The whole thing is running in a Ubuntu 18.04 docker container. Full command is LD_PRELOAD="/usr/lib/x86_64-linux-gnu/libasan.so.4" ASAN_OPTIONS="handle_segv=0" LSAN_OPTIONS="suppressions=lsan.supp" ./gradlew clean build
, where the file lsan.supp
contains
leak:libjvm
leak:libjli
leak:libz
leak:liblcms2
Just in case it's helpful: When this problem occurs to me I simply do a LD_PRELOAD of a fake dlclose that does nothing and then I don't have to fill my code with #ifdef.. etc.
#include <stdio.h> int dlclose(void *handle) { ; }
LD_PRELOAD="/usr/lib/libasan.so ../fake-dlclose/dlclose.so" ./run
Another option I found is to override dlopen()
to inject RTLD_NODELETE
.
#define _GNU_SOURCE
#include <dlfcn.h>
#include <link.h>
#include <stdio.h>
#include <string.h>
// Override dlopen() function and inject RTLD_NODELETE so the library
// doesn't get deleted on close().
// This helps with asan traces with <unknown module>
void* dlopen(const char* filename, int flags){
typedef void* (*dlopen_t)(const char*, int);
dlopen_t original_dlopen = (dlopen_t)dlsym(RTLD_NEXT, "dlopen");
printf("Intercepted a dlopen call, injecting RTLD_NODELETE\n");
flags |= RTLD_NODELETE;
return original_dlopen(filename, flags);
}
Build with
gcc-10 -fpic --shared interceptor.c -o libinterceptor.so -ldl
Then pre-load it after asan. Asan must be loaded first. You'll have to adjust the following paths.

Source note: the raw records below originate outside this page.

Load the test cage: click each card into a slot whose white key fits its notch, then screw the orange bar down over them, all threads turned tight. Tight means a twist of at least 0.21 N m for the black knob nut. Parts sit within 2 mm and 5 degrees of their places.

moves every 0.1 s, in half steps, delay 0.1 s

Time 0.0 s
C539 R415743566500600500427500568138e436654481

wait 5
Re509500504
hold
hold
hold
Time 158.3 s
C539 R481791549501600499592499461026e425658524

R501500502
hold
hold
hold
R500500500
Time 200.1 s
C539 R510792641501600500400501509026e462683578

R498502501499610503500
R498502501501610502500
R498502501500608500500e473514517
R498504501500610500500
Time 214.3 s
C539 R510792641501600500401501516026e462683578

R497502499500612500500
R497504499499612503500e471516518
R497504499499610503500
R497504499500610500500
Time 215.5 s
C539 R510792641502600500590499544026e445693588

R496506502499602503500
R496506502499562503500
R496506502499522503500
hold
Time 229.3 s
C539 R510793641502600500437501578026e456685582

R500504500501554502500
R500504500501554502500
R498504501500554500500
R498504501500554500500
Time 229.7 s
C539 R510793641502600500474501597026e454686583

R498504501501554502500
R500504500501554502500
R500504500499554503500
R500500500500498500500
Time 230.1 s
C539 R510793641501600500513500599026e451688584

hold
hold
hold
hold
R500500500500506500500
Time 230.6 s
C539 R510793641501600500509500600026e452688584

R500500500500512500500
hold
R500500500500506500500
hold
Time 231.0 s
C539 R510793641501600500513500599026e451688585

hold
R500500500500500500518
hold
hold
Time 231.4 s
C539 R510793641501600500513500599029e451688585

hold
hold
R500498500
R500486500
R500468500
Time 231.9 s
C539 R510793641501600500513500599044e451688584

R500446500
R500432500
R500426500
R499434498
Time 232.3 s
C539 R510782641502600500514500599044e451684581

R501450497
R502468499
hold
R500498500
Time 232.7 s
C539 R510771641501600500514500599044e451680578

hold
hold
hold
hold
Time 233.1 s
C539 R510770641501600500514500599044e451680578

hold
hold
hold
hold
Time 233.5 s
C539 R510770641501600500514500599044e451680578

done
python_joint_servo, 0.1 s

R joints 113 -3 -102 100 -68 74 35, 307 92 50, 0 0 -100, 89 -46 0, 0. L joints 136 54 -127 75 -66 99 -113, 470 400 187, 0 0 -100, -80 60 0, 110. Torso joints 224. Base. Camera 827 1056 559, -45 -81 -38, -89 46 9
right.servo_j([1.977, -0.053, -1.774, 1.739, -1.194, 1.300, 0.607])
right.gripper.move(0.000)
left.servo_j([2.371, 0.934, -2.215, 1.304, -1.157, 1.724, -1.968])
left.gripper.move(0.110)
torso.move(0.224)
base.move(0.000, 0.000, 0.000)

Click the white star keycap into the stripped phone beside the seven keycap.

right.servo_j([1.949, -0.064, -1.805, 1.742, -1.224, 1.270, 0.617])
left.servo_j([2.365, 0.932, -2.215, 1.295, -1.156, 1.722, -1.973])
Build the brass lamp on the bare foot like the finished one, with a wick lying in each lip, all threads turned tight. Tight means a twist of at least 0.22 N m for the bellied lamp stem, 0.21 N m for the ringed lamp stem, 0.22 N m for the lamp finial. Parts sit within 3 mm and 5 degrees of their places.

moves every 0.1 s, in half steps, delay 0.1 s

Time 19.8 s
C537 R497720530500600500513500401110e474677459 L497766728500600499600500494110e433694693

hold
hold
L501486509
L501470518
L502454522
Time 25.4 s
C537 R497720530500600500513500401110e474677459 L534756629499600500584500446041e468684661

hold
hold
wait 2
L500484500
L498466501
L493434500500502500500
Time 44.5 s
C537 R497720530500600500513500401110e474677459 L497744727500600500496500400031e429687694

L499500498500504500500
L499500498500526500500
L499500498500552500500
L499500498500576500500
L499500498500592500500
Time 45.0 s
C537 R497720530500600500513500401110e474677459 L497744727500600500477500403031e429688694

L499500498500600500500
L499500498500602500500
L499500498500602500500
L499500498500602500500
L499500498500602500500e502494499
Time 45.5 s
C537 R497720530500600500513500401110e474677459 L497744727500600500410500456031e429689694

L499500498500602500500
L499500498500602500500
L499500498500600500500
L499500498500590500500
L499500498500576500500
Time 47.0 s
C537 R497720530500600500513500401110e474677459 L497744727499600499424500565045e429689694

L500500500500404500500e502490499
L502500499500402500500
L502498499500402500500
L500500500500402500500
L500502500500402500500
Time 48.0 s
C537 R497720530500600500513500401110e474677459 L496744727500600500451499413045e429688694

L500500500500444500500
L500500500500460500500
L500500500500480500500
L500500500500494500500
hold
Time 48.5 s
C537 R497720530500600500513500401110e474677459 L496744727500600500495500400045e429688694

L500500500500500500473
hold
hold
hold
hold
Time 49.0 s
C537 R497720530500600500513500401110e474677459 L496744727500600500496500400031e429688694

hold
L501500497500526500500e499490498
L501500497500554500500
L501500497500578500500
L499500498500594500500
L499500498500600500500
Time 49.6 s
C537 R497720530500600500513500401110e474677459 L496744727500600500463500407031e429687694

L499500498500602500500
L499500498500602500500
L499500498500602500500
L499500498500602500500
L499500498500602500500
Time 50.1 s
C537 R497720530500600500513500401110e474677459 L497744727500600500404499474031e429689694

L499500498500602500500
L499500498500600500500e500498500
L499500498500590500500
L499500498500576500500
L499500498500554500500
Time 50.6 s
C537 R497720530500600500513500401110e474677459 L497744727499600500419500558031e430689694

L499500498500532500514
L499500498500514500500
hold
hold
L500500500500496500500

LD_PRELOAD=/lib/x86_64-linux-gnu/libasan.so.6.0.0:/home/eriff/dlopeninterceptor/libinterceptor.so ./app
@ericriff that may work for some people, but unfortunately making dlclose()
a no-op, or not calling dlclose()
at all, or using RTLD_NODELETE
on dlopen()
means we no longer see some of the memory leaks, as antoneliasson mentioned in #89 (comment).
The situation is unchanged. For us it still a pain because in our software we have 200+ dynamicaly loaded modules (.so) and when a (small) memory leak is reported, we have no idea which one is leaking.